Agora que Portugal e o resto da europa já assumem a agricultura, as pescas e indústria como opções estratégicos, importa não gastar muito tempo a discutir quem abandonou a agricultura mas olhar o presente e futuro para decidir o que podemos fazer de concreto e positivo para desenvolver o sector e o meio envolvente. De forma sintética, recordo as propostas então apresentadas:
“1. Um regime especial para licenciamento das construções agrícolas, simplificado nos procedimentos, com isenção de taxas de urbanização para as construções existentes e uma taxa reduzida para as novas construções;
2. Discriminação positiva nos vários impostos municipais e nas percentagens dos impostos nacionais a que as autarquias têm direito;
3. Acesso à terra: Para disponibilizar terra aos jovens que se pretendam instalar na agricultura ou aos agricultores instalados que desejem aumentar a exploração agrícola, as autarquias podem disponibilizar terras de que seja proprietárias, podem promover o “arrendamento rural” como forma de ocupar terrenos incultos, criando um “banco de terras” e também aumentar o imposto municipal para os proprietários que recusem arrendar e tenham os terrenos incultos;
4. Criação de um prémio monetário para jovens que se instalem na agricultura, atribuído anualmente a todas as novas instalações ou, através de concurso, premiando os projectos mais inovadores e sustentáveis do ponto de vista económico e ambiental, de modo a premiar os melhores e promover os bons exemplos;
5. Promoção dos produtos agrícolas, facilitando a sua comercialização, colaborando com as cooperativas agrícolas e organizações de produtores já existentes ou apoiando a realização de feiras e exposições para a venda directa desses produtos;
6. Sensibilizar as superfícies comerciais, nomeadamente as grandes superfícies, para a comercialização dos produtos agrícolas da região;
7. Limpeza, pavimentação e alargamento dos caminhos rurais e florestais que são essenciais para a nossa actividade;
8. Limpeza dos cursos de água, da sua vegetação, lixo e tratamento dos esgotos que é fundamental para a utilização da água para rega;
9. Apoiar a formação e informação dos agricultores;
10. Facilitar a comunicação entre o sector agrícola e a sociedade envolvente, através da exposições temáticas e visitas das escolas a explorações agrícolas, para que as crianças descubram a origem dos alimentos e valorizem o trabalho dos agricultores.”

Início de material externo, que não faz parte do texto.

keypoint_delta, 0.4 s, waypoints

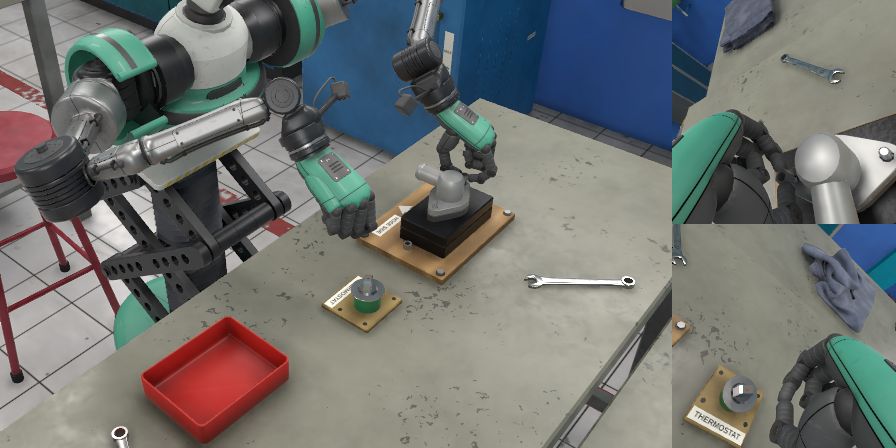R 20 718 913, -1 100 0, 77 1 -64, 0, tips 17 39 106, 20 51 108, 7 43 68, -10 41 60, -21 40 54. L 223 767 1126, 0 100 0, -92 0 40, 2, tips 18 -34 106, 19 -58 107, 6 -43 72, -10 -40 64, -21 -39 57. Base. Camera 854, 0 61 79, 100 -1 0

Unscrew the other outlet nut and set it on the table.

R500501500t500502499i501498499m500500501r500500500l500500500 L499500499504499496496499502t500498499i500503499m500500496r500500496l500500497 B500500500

Creio que estas propostas permanecem actuais. Felizmente algumas foram já implementadas em várias autarquias mas porque não têm patente registada podem e devem ser replicadas noutros locais, mesmo com as restrições orçamentais. Haja vontade, imaginação e iniciativa para apoiar e desenvolver a agricultura. O futuro de Portugal e os eleitores acabarão por agradecer.
Carlos Neves
Nota do Editor:
Carlos Neves é produtor de leite em Árvore – Vila do Conde e Presidente da Associação dos Produtores de Leite de Portugal (APROLEP).
Participa ou participou nos corpos sociais de diversas organizações agrícolas (AJADP, AJAP, CAVC).